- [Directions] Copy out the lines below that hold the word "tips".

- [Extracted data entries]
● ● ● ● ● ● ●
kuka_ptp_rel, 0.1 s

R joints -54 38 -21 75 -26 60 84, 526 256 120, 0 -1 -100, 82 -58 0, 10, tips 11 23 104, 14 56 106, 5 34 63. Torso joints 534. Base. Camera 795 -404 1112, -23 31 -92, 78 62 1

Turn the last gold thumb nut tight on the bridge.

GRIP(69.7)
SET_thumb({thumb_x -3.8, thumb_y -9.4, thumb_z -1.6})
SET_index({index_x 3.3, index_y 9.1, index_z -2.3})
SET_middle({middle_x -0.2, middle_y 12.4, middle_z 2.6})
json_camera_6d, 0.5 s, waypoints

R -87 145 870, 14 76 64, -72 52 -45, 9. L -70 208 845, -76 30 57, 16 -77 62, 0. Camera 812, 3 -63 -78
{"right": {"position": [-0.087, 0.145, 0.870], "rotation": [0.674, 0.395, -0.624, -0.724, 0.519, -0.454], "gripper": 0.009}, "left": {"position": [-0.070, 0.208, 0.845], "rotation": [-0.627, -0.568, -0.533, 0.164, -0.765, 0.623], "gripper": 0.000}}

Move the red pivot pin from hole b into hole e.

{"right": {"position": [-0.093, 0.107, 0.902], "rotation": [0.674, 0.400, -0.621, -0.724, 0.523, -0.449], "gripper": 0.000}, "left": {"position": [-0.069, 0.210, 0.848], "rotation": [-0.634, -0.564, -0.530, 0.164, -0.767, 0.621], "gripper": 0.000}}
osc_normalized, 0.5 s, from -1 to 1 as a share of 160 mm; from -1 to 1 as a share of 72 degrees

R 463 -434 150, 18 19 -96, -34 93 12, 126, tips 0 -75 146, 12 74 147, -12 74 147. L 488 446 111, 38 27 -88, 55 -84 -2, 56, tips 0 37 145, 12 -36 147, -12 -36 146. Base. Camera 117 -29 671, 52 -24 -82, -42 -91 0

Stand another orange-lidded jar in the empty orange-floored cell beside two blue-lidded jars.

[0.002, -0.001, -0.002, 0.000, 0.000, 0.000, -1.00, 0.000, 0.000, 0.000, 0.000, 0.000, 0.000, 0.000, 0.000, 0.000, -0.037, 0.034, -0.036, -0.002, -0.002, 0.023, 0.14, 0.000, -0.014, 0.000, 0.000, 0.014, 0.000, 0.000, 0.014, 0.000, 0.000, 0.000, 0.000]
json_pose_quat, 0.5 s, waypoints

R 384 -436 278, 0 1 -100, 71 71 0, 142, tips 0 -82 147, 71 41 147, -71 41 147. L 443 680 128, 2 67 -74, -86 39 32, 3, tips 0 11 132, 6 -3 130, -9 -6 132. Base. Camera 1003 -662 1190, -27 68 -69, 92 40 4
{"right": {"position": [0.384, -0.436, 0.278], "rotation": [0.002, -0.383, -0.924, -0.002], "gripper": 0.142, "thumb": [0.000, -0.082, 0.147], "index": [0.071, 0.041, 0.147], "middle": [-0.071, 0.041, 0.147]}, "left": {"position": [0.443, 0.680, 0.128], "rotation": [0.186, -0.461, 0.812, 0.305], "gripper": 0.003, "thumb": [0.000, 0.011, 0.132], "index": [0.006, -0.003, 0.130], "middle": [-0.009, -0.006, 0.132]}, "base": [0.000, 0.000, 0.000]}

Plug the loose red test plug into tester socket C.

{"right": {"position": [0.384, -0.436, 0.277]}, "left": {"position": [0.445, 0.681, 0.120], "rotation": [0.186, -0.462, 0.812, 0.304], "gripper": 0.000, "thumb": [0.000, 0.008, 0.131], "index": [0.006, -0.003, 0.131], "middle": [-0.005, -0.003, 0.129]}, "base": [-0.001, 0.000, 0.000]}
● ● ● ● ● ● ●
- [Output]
R joints -54 38 -21 75 -26 60 84, 526 256 120, 0 -1 -100, 82 -58 0, 10, tips 11 23 104, 14 56 106, 5 34 63. Torso joints 534. Base. Camera 795 -404 1112, -23 31 -92, 78 62 1
R 463 -434 150, 18 19 -96, -34 93 12, 126, tips 0 -75 146, 12 74 147, -12 74 147. L 488 446 111, 38 27 -88, 55 -84 -2, 56, tips 0 37 145, 12 -36 147, -12 -36 146. Base. Camera 117 -29 671, 52 -24 -82, -42 -91 0
R 384 -436 278, 0 1 -100, 71 71 0, 142, tips 0 -82 147, 71 41 147, -71 41 147. L 443 680 128, 2 67 -74, -86 39 32, 3, tips 0 11 132, 6 -3 130, -9 -6 132. Base. Camera 1003 -662 1190, -27 68 -69, 92 40 4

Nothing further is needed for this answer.